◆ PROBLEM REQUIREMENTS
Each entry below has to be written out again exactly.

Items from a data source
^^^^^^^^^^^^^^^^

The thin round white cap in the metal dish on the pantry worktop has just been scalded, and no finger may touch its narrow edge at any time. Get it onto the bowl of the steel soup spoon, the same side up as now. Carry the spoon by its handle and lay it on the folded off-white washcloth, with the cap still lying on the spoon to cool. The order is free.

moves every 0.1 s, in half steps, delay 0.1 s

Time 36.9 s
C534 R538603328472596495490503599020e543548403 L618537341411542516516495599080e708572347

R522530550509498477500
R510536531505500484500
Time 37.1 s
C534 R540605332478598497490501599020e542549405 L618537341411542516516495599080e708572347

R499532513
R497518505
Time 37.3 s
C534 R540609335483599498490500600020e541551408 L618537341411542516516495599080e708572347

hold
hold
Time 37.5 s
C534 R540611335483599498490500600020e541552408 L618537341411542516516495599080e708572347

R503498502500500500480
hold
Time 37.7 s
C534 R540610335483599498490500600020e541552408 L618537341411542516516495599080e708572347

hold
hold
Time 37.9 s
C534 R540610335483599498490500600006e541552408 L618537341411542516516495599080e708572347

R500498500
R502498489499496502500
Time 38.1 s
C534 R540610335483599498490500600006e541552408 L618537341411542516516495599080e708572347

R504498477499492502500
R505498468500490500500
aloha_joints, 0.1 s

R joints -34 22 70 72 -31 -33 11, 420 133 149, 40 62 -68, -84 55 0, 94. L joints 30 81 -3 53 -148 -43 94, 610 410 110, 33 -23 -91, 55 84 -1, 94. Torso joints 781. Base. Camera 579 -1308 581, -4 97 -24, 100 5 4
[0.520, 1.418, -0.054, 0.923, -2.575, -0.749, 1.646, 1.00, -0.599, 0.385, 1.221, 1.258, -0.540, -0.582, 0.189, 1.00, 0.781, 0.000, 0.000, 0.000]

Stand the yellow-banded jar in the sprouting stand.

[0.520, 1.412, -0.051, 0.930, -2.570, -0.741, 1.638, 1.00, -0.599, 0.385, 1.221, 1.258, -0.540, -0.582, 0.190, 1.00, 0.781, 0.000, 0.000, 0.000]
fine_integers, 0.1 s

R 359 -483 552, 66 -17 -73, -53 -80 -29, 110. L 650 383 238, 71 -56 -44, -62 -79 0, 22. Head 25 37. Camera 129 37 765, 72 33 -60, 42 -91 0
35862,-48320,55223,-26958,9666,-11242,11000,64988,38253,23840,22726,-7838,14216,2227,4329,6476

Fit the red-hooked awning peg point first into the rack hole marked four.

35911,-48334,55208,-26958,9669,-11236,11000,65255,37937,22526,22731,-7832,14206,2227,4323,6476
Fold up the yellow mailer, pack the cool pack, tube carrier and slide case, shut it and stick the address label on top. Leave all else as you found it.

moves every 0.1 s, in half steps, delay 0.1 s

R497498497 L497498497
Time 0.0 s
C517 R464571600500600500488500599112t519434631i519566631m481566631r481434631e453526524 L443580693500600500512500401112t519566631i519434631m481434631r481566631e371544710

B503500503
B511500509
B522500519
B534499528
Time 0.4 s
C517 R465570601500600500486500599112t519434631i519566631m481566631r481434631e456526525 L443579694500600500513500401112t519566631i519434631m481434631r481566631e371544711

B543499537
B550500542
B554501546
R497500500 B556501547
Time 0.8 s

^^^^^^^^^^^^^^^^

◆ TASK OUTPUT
The thin round white cap in the metal dish on the pantry worktop has just been scalded, and no finger may touch its narrow edge at any time. Get it onto the bowl of the steel soup spoon, the same side up as now. Carry the spoon by its handle and lay it on the folded off-white washcloth, with the cap still lying on the spoon to cool. The order is free.

moves every 0.1 s, in half steps, delay 0.1 s

Time 36.9 s
C534 R538603328472596495490503599020e543548403 L618537341411542516516495599080e708572347

R522530550509498477500
R510536531505500484500
Time 37.1 s
C534 R540605332478598497490501599020e542549405 L618537341411542516516495599080e708572347

R499532513
R497518505
Time 37.3 s
C534 R540609335483599498490500600020e541551408 L618537341411542516516495599080e708572347

hold
hold
Time 37.5 s
C534 R540611335483599498490500600020e541552408 L618537341411542516516495599080e708572347

R503498502500500500480
hold
Time 37.7 s
C534 R540610335483599498490500600020e541552408 L618537341411542516516495599080e708572347

hold
hold
Time 37.9 s
C534 R540610335483599498490500600006e541552408 L618537341411542516516495599080e708572347

R500498500
R502498489499496502500
Time 38.1 s
C534 R540610335483599498490500600006e541552408 L618537341411542516516495599080e708572347

R504498477499492502500
R505498468500490500500
aloha_joints, 0.1 s

R joints -34 22 70 72 -31 -33 11, 420 133 149, 40 62 -68, -84 55 0, 94. L joints 30 81 -3 53 -148 -43 94, 610 410 110, 33 -23 -91, 55 84 -1, 94. Torso joints 781. Base. Camera 579 -1308 581, -4 97 -24, 100 5 4
[0.520, 1.418, -0.054, 0.923, -2.575, -0.749, 1.646, 1.00, -0.599, 0.385, 1.221, 1.258, -0.540, -0.582, 0.189, 1.00, 0.781, 0.000, 0.000, 0.000]

Stand the yellow-banded jar in the sprouting stand.

[0.520, 1.412, -0.051, 0.930, -2.570, -0.741, 1.638, 1.00, -0.599, 0.385, 1.221, 1.258, -0.540, -0.582, 0.190, 1.00, 0.781, 0.000, 0.000, 0.000]
fine_integers, 0.1 s

R 359 -483 552, 66 -17 -73, -53 -80 -29, 110. L 650 383 238, 71 -56 -44, -62 -79 0, 22. Head 25 37. Camera 129 37 765, 72 33 -60, 42 -91 0
35862,-48320,55223,-26958,9666,-11242,11000,64988,38253,23840,22726,-7838,14216,2227,4329,6476

Fit the red-hooked awning peg point first into the rack hole marked four.

35911,-48334,55208,-26958,9669,-11236,11000,65255,37937,22526,22731,-7832,14206,2227,4323,6476
Fold up the yellow mailer, pack the cool pack, tube carrier and slide case, shut it and stick the address label on top. Leave all else as you found it.

moves every 0.1 s, in half steps, delay 0.1 s

R497498497 L497498497
Time 0.0 s
C517 R464571600500600500488500599112t519434631i519566631m481566631r481434631e453526524 L443580693500600500512500401112t519566631i519434631m481434631r481566631e371544710

B503500503
B511500509
B522500519
B534499528
Time 0.4 s
C517 R465570601500600500486500599112t519434631i519566631m481566631r481434631e456526525 L443579694500600500513500401112t519566631i519434631m481434631r481566631e371544711

B543499537
B550500542
B554501546
R497500500 B556501547
Time 0.8 s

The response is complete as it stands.